Pegasus Airlines (IATA: PC, ICAO: PGT) is Turkey's leading low-cost carrier, operating from its primary hub at Istanbul Sabiha Gökçen International Airport (SAW) on the Asian side of Istanbul. Founded in 1990 and relaunched as a budget carrier in 2005, Pegasus has grown rapidly to serve over 110 destinations across Europe, the Middle East, and Central Asia. Its fleet consists almost entirely of Airbus A320-family aircraft — a modern, fuel-efficient choice suited to its short-to-medium-haul network.
For European passengers, Pegasus Airlines is a popular and affordable way to travel between EU cities and Turkey. But when flights go wrong, many passengers are uncertain whether EU law protects them — and the answer hinges on one critical factor: where your flight departs from, not where the airline is based.

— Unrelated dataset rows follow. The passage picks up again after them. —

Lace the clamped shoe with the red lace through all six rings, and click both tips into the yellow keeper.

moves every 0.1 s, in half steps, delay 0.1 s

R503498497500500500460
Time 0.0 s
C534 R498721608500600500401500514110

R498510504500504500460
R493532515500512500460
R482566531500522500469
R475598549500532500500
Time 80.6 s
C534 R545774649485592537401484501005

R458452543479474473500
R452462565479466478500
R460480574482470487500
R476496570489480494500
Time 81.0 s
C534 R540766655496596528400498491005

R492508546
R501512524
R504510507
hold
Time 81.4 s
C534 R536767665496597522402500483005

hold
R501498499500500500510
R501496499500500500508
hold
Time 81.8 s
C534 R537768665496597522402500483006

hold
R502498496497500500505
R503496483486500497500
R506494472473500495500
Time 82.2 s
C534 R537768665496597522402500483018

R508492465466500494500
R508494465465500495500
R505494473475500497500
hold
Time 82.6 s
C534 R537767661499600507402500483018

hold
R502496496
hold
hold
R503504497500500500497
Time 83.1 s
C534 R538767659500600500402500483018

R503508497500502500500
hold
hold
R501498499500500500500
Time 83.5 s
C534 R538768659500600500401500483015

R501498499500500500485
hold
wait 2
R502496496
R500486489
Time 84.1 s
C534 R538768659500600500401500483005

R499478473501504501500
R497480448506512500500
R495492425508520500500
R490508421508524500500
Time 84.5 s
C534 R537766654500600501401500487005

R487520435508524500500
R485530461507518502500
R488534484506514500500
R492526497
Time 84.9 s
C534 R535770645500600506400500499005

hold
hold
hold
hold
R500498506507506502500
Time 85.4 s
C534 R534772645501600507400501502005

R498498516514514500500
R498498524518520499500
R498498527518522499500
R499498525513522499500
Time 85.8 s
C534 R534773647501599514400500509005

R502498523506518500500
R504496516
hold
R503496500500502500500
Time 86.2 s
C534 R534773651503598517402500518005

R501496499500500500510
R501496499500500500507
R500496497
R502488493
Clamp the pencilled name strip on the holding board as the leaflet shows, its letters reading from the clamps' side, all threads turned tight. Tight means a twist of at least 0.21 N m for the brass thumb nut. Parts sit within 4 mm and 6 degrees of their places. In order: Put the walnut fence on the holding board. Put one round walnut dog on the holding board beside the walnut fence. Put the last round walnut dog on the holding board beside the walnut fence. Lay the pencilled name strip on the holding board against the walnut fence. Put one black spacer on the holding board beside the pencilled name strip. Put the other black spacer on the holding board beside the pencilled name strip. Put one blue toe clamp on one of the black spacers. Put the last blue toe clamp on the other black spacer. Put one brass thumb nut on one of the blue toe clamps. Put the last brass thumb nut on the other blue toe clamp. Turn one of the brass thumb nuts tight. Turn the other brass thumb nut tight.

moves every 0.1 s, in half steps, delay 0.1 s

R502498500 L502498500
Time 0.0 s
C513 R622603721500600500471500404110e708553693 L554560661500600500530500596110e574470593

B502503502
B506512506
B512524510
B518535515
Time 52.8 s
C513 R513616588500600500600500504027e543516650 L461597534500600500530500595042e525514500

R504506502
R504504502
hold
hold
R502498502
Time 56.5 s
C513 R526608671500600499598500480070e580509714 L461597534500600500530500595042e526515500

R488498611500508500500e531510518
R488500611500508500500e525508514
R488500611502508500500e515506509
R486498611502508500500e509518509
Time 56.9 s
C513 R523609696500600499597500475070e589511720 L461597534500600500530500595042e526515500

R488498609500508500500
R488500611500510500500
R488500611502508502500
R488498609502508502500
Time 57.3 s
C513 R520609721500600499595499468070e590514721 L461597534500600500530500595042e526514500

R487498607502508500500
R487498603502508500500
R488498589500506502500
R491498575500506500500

Because Pegasus is a Turkish carrier, its home-departing flights (those leaving Istanbul's SAW airport) are not governed by EU Regulation 261/2004. However, every Pegasus flight that departs from an EU or EEA airport — Frankfurt, Amsterdam, Paris, Madrid, and dozens of other European cities — is fully subject to EU261. This means Pegasus must offer the same compensation, care, and re-routing rights as any EU carrier on those routes.